I guess what I’m trying to say is that Frank and Joe aren’t doing a very good job. Brian isn’t killed, so by that bare standard of bodyguarding, they’re successful. But with all those accusations and crimes, they discover nothing for the first half of the book. Even the boys themselves complain there are “a thousand loose ends.” They also let Brian get socked in the jaw by Pico, which in any rational universe should shut down Pico’s access to the band — but no, casual assault is another key facet of any Hardy Boys book, and not something the police get involved in. So the incident gets written off.
Also, Brian Beat is getting off lucky in the press. Stories about his contract situation, personal tragedies, a plagiarism accusation, and murder attempts should have reporters swarming around him like blowflies on a corpse. The only reason I can think of that they aren’t is that people really don’t care about him or the Funky Four. (Fun fact: The band’s manager really did cheat one of the band members, Jason, out of songwriting credits / royalties — or he thought he did, at least.) But even with that scandal, no one’s sniffing around the band except Pico, and he’s too incompetent to do any actual reporting.
Perhaps the most damning indictment of the Hardys’ skill is their inability to find Brian when a ransom note shows up. Do they try to track Brian’s movements? Look for witnesses to his last known moments of freedom? Contact the police? No. They chase Pico for a while, wait, and then go out to Brian’s mother’s house to break the news to her, face to face. Fortunately for them, Brian is actually at his mother’s, and the ransom note is a fake. Unfortunately for them, someone has cut their brake line …
Ah, tampering with the brake line: the old movie chestnut, just as hoary as crawling through the ductwork in an office building. I’ve never crawled through a duct, but I know from experience that cutting the brake line being a sudden danger is bollocks. If you use the brakes at all — as Frank and Joe do on a mountain road before their brakes’ catastrophic failure — you can feel the brakes getting softer and less effective. You have a warning. That Frank can’t detect it also reflects poorly on the boys, or maybe on Fenton’s training. By this point in their careers, he has to know someone’s going to cut their brakes eventually, and he should have made sure they were prepared. I mean, the man has trained Frank to disarm land mines, for Thor’s sake.

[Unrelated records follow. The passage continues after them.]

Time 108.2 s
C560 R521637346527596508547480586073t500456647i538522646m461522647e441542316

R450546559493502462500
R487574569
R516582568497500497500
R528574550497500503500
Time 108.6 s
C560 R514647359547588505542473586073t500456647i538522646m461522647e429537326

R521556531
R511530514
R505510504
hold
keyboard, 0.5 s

With Brian safe, the boys and Marcus decide to try to trap the ersatz kidnapper. Although everyone suspects Pico, it’s Suzi B., the band’s fired dance choreographer, who had accused Marcus and Brian of stealing her song. Her ransom demand was her way of getting the money she was owed. The boys let her go, even though what she did was still a crime. But who cares? Frank and Joe seem to believe only attempted homicide is a crime worth their time.
And they get another attempted homicide; the music video requires a skydiving scene, and Brian’s parachute fails to open. To stack cliché atop cliché, Frank catches up with the falling Brian, and the two ride Frank’s parachute to safety. After this near disaster, the brothers start asking questions, and hey ho! they nail their suspect — Jason, Brian’s (jealous, but hiding it well) bandmate and best friend. Turns out he’s been trying to kill Brian because Brian always steals the spotlight, albeit inadvertently. It also turns out he stole Suzi B.’s song, then let Marcus steal it from him. With all those crimes, Frank seems concerned only with the parachute tampering: “That’s attempted murder … You could go to jail for that.”

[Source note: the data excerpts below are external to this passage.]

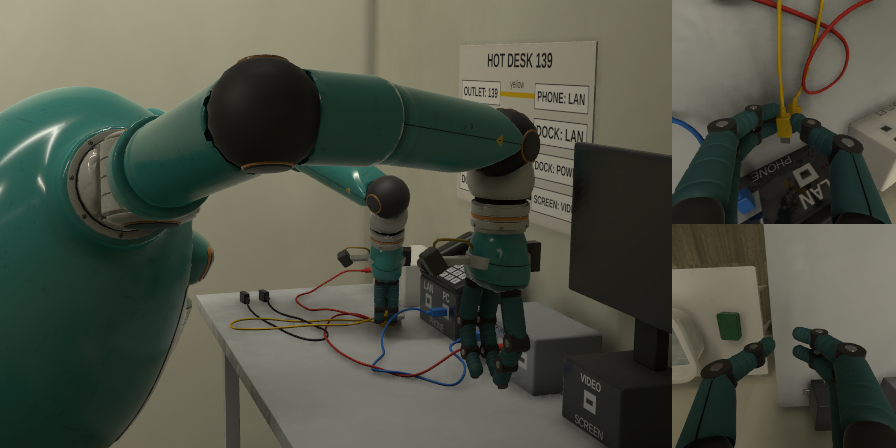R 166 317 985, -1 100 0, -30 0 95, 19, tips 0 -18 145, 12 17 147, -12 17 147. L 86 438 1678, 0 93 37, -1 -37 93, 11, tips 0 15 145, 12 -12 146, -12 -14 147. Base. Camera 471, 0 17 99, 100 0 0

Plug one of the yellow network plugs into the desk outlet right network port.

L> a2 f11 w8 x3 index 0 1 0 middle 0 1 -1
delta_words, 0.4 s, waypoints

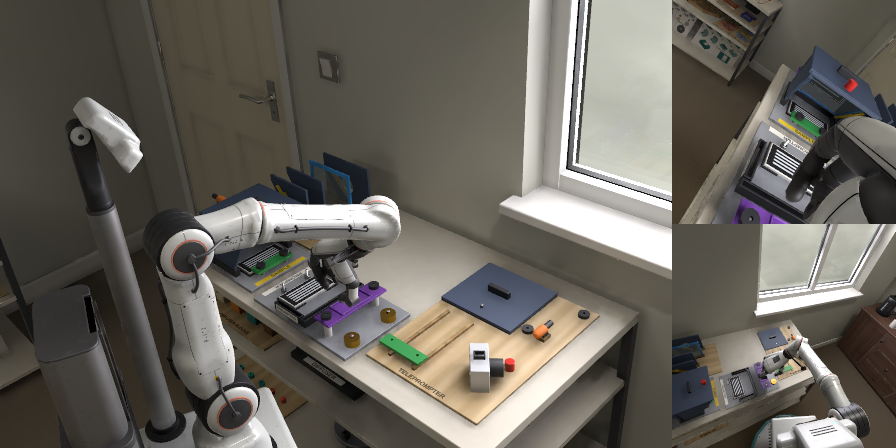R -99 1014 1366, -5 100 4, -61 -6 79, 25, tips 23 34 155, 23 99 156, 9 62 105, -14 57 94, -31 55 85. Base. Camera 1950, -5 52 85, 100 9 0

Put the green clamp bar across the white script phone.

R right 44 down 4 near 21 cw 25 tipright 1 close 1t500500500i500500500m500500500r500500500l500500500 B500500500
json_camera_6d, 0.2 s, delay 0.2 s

Could! What is the source of Frank’s doubt? Does he believe the justice system is incompetent? Does he think a confession is insufficient to secure a conviction? Does he agree with Sideshow Bob from The Simpsons, believing “attempted murder” isn’t really a crime?
Congratulations, Frank and Joe! It took only four potentially fatal incidents for you to figure out what the hell was going on. Fortunately for you, the attempted murderer was incompetent!